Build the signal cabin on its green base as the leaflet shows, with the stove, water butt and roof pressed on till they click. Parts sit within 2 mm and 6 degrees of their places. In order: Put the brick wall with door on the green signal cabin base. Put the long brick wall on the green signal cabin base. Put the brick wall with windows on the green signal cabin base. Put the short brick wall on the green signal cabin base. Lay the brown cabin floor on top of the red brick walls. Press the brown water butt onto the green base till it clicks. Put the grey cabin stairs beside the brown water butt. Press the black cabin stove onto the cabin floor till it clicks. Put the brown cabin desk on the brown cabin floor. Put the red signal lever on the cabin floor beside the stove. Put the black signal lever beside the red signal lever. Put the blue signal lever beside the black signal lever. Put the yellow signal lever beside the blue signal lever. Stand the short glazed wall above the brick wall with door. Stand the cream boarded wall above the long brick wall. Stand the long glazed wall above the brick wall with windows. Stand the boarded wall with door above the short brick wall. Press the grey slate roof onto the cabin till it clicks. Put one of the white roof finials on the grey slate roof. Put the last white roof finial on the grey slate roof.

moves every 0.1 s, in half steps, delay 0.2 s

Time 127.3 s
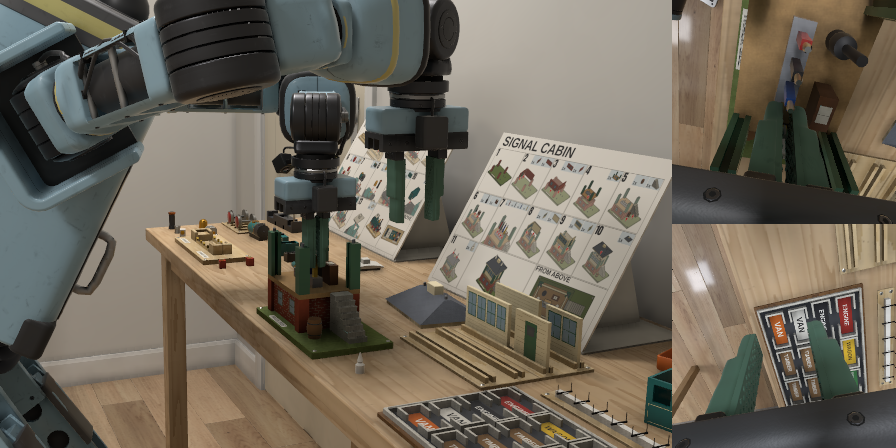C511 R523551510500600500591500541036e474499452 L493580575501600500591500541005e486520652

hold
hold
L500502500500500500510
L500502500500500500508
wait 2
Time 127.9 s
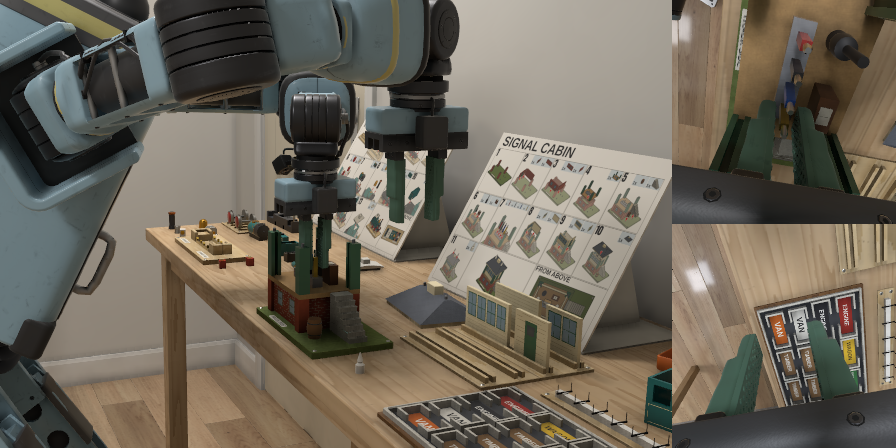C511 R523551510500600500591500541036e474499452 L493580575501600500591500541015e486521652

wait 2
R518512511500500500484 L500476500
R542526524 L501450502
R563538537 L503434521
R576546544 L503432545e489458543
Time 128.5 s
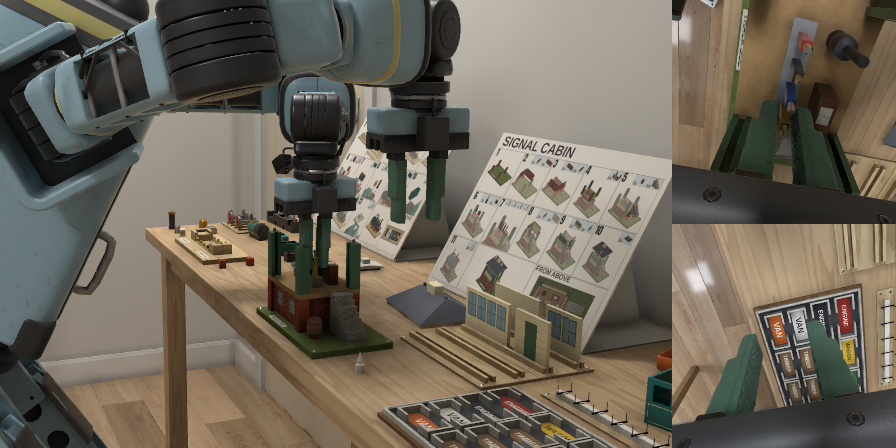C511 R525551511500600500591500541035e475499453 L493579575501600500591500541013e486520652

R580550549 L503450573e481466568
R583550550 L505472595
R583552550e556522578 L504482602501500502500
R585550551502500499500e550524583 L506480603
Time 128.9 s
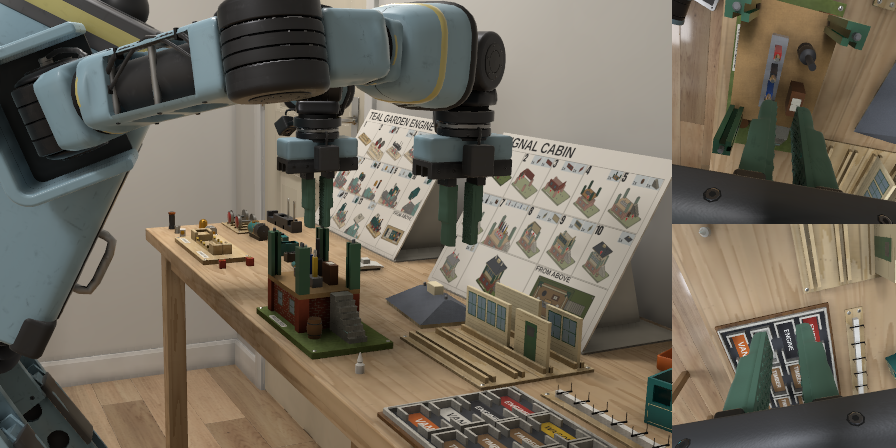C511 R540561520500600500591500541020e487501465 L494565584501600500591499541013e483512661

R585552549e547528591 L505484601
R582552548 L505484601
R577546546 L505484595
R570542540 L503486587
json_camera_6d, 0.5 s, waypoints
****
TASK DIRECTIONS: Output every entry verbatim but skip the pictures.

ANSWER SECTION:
Build the signal cabin on its green base as the leaflet shows, with the stove, water butt and roof pressed on till they click. Parts sit within 2 mm and 6 degrees of their places. In order: Put the brick wall with door on the green signal cabin base. Put the long brick wall on the green signal cabin base. Put the brick wall with windows on the green signal cabin base. Put the short brick wall on the green signal cabin base. Lay the brown cabin floor on top of the red brick walls. Press the brown water butt onto the green base till it clicks. Put the grey cabin stairs beside the brown water butt. Press the black cabin stove onto the cabin floor till it clicks. Put the brown cabin desk on the brown cabin floor. Put the red signal lever on the cabin floor beside the stove. Put the black signal lever beside the red signal lever. Put the blue signal lever beside the black signal lever. Put the yellow signal lever beside the blue signal lever. Stand the short glazed wall above the brick wall with door. Stand the cream boarded wall above the long brick wall. Stand the long glazed wall above the brick wall with windows. Stand the boarded wall with door above the short brick wall. Press the grey slate roof onto the cabin till it clicks. Put one of the white roof finials on the grey slate roof. Put the last white roof finial on the grey slate roof.

moves every 0.1 s, in half steps, delay 0.2 s

Time 127.3 s
C511 R523551510500600500591500541036e474499452 L493580575501600500591500541005e486520652

hold
hold
L500502500500500500510
L500502500500500500508
wait 2
Time 127.9 s
C511 R523551510500600500591500541036e474499452 L493580575501600500591500541015e486521652

wait 2
R518512511500500500484 L500476500
R542526524 L501450502
R563538537 L503434521
R576546544 L503432545e489458543
Time 128.5 s
C511 R525551511500600500591500541035e475499453 L493579575501600500591500541013e486520652

R580550549 L503450573e481466568
R583550550 L505472595
R583552550e556522578 L504482602501500502500
R585550551502500499500e550524583 L506480603
Time 128.9 s
C511 R540561520500600500591500541020e487501465 L494565584501600500591499541013e483512661

R585552549e547528591 L505484601
R582552548 L505484601
R577546546 L505484595
R570542540 L503486587
json_camera_6d, 0.5 s, waypoints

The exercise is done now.